Our decision in this case requires careful attention to the structure and goals of the NHPRDA, as well as a review of this Court's decisions in the area of implied repeals of the antitrust laws. We begin with a description of the complex scheme of regulatory and planning agencies established by the NHPRDA in order to assess the legal significance of that Act with respect to the antitrust claim brought here.
MAHSA, the health systems agency whose refusal to approve new hospital construction in the Kansas City area prompted Blue Cross not to accept petitioner as a participating hospital, is but one part of a larger statutory scheme. The NHPRDA, 42 U.S.C. § 300k et seq., created federal. state, and local bodies that coordinate their activities in the area of health planning and policy. Building on existing planning and development statutes, [Footnote 7] Congress sought in 1974
to create a statutory scheme that would assist in preventing overinvestment in and maldistribution of health facilities. See 1974 Senate Report at 39.

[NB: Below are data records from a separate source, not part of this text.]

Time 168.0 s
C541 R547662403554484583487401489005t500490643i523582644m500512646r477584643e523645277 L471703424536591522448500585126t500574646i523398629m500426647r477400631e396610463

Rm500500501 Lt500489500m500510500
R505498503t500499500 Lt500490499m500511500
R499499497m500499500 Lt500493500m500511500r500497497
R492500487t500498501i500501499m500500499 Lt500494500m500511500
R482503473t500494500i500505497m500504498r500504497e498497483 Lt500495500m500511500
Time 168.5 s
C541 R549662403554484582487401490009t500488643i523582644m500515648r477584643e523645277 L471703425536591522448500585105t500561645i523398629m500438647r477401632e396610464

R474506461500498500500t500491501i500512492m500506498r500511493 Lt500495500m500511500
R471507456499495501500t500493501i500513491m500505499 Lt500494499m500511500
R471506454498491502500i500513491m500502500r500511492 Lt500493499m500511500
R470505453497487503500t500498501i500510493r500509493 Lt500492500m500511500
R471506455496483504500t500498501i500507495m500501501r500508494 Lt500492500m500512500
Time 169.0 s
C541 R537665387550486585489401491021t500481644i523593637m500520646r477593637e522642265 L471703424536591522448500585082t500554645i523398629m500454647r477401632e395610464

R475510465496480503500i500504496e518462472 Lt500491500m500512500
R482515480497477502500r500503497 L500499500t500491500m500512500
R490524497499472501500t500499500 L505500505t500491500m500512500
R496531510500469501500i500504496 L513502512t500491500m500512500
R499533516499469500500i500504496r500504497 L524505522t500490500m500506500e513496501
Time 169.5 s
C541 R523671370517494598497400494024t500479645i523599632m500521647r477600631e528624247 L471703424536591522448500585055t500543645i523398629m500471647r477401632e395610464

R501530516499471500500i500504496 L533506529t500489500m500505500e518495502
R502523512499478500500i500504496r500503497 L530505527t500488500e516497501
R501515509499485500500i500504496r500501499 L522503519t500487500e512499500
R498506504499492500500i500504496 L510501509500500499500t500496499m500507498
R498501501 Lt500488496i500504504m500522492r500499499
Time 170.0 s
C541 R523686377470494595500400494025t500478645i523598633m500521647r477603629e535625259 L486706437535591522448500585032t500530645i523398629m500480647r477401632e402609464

HSA's such as MAHSA are concerned with health planning in a particular metropolitan area. See generally H.R.Rep. No. 93 1382, pp. 401 (1974). Each is a nonprofit private corporation, public regional planning body, or single unit of local government, serving a particular "health service area." 42 U.S.C. § 300l-1(b)(1). The statute requires that a majority of HSA board members be consumers of health care, and that at least 40% be health care "providers." 300l-1(b)(3)(C). The "primary responsibility" of each HSA is
"effective health planning for its health service area and the promotion of the development within the area of health services, manpower, and facilities which meet identified needs, reduce documented inefficiencies, and implement the health plans of the agency."
§ 300l-2(a). As originally enacted, the Act established four general goals: "improving the health of residents," "increasing the accessibility . . . , acceptability, continuity, and quality of . . . health services," "restraining increases in the cost of . . . health services," and "'preventing unnecessary duplication of health resources." § 300l-2(a). [Footnote 8] To accomplish these goals, the Act requires each HSA to formulate a "detailed statement of goals" called a "health systems plan," § 300l-2(b)(2), an "annual implementation plan" describing the objectives that will achieve the goals of the general plan, § 300l-2(b)(3),
and "specific plans and projects for achieving the objectives established in the" annual implementation plan, § 300l-2(b)(4). Each HSA is instructed to
"seek, to the extent practicable, to implement [its plans] with the assistance of individuals and public and private entities in its health service area."
§ 300l-2(c)(1). In addition, it may provide "technical assistance" to individuals and public and private entities for the development of necessary projects and programs, § 300l-2(c)(2), and should use grants and contracts to encourage these projects and programs, § 300l-2(c)(3). The agencies do not possess regulatory authority over health care providers.